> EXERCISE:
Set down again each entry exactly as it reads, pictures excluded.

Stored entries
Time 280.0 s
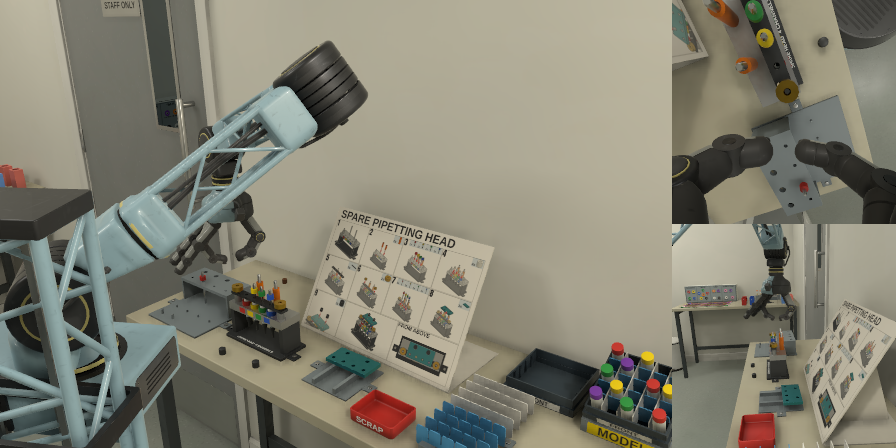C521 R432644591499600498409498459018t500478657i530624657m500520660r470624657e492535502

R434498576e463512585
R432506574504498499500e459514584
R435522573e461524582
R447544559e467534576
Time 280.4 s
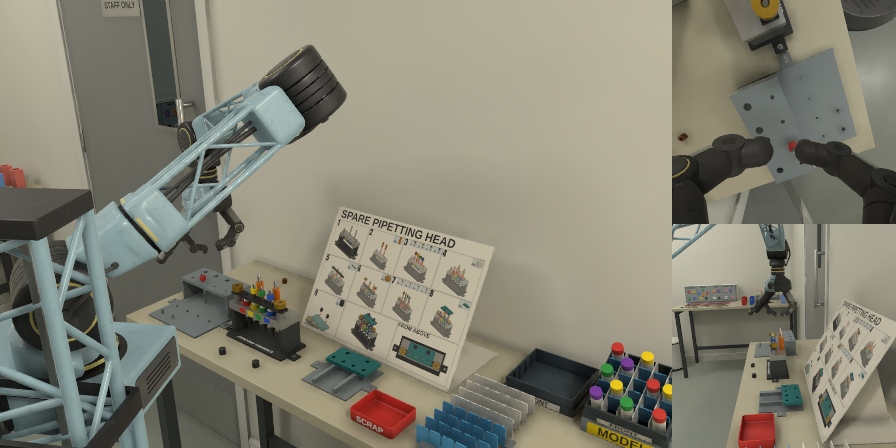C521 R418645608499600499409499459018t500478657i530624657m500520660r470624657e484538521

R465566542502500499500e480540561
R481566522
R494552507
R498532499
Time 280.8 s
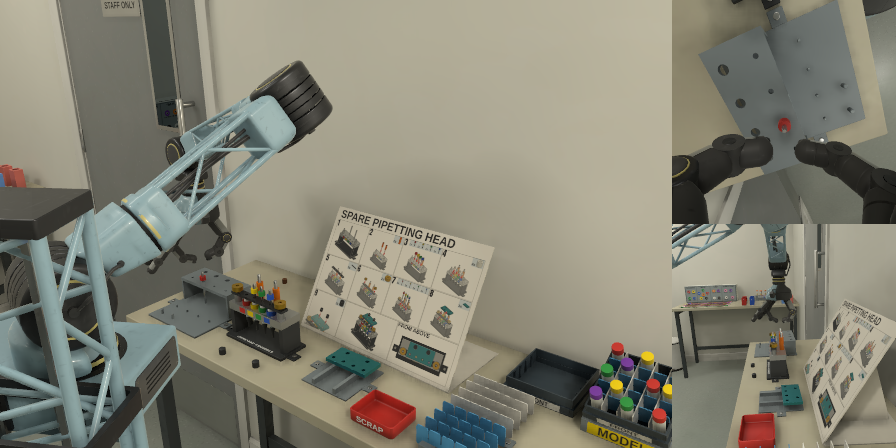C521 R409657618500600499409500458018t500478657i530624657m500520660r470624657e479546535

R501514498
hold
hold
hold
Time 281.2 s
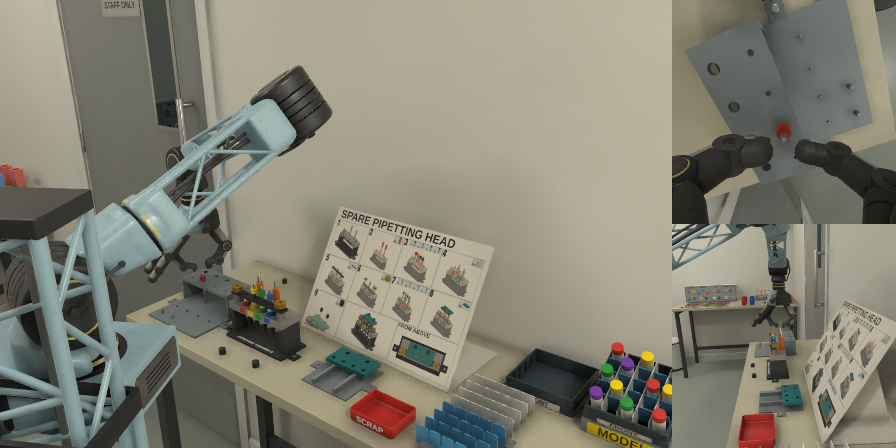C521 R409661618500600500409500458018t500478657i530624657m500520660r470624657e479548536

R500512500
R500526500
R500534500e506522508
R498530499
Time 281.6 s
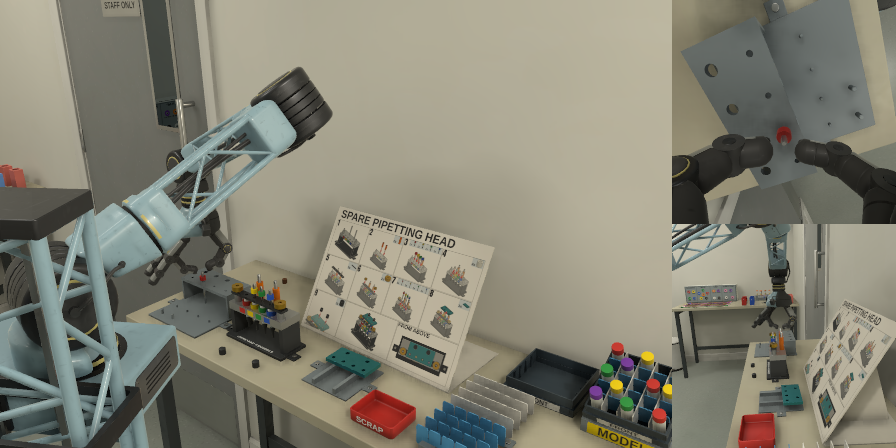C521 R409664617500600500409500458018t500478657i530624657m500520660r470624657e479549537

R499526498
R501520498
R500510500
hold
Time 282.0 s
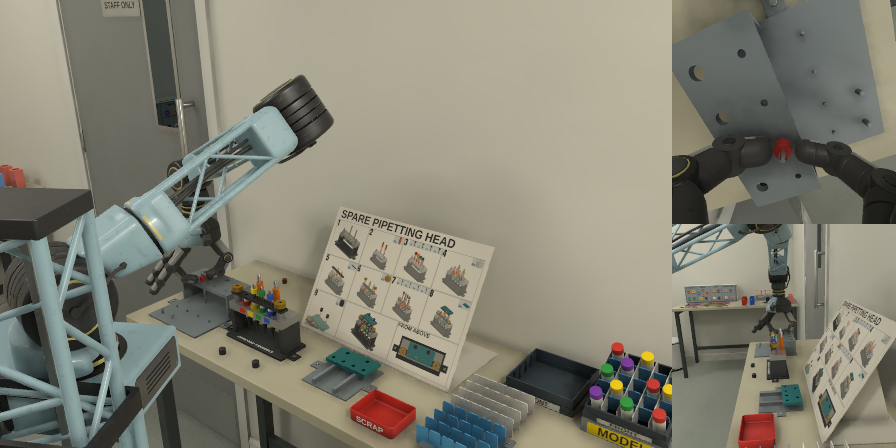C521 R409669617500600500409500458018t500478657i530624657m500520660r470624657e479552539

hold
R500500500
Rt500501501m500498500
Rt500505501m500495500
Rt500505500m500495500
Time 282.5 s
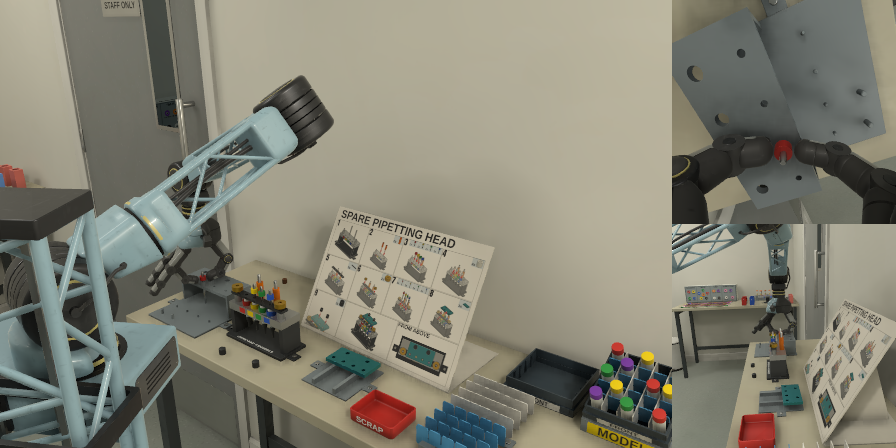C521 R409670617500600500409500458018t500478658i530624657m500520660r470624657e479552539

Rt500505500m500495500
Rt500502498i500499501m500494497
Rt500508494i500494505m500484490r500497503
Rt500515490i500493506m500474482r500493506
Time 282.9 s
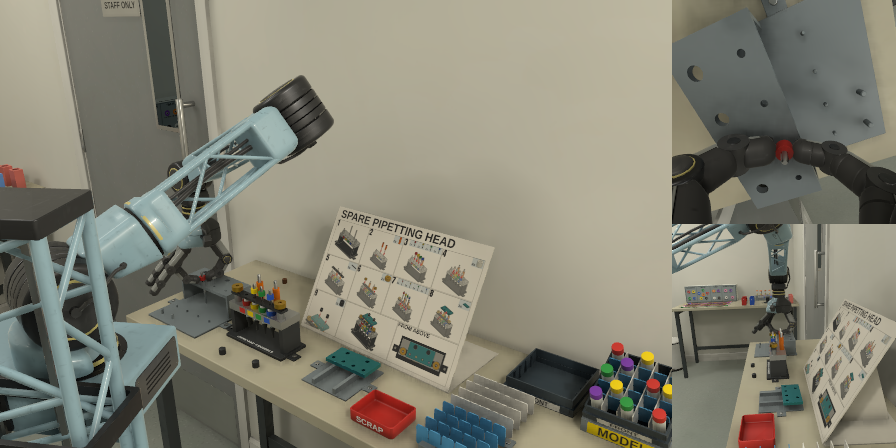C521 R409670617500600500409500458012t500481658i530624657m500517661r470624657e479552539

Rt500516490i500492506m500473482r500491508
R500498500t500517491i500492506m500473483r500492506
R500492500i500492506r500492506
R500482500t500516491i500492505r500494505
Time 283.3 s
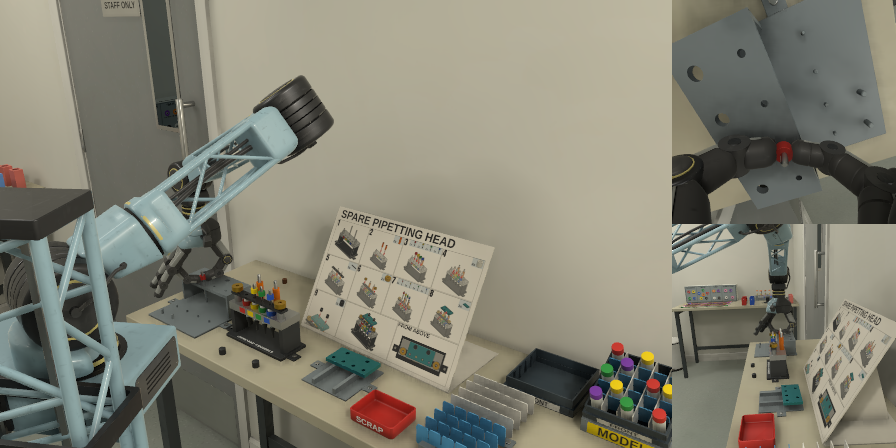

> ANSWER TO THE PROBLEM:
Time 280.0 s
C521 R432644591499600498409498459018t500478657i530624657m500520660r470624657e492535502

R434498576e463512585
R432506574504498499500e459514584
R435522573e461524582
R447544559e467534576
Time 280.4 s
C521 R418645608499600499409499459018t500478657i530624657m500520660r470624657e484538521

R465566542502500499500e480540561
R481566522
R494552507
R498532499
Time 280.8 s
C521 R409657618500600499409500458018t500478657i530624657m500520660r470624657e479546535

R501514498
hold
hold
hold
Time 281.2 s
C521 R409661618500600500409500458018t500478657i530624657m500520660r470624657e479548536

R500512500
R500526500
R500534500e506522508
R498530499
Time 281.6 s
C521 R409664617500600500409500458018t500478657i530624657m500520660r470624657e479549537

R499526498
R501520498
R500510500
hold
Time 282.0 s
C521 R409669617500600500409500458018t500478657i530624657m500520660r470624657e479552539

hold
R500500500
Rt500501501m500498500
Rt500505501m500495500
Rt500505500m500495500
Time 282.5 s
C521 R409670617500600500409500458018t500478658i530624657m500520660r470624657e479552539

Rt500505500m500495500
Rt500502498i500499501m500494497
Rt500508494i500494505m500484490r500497503
Rt500515490i500493506m500474482r500493506
Time 282.9 s
C521 R409670617500600500409500458012t500481658i530624657m500517661r470624657e479552539

Rt500516490i500492506m500473482r500491508
R500498500t500517491i500492506m500473483r500492506
R500492500i500492506r500492506
R500482500t500516491i500492505r500494505
Time 283.3 s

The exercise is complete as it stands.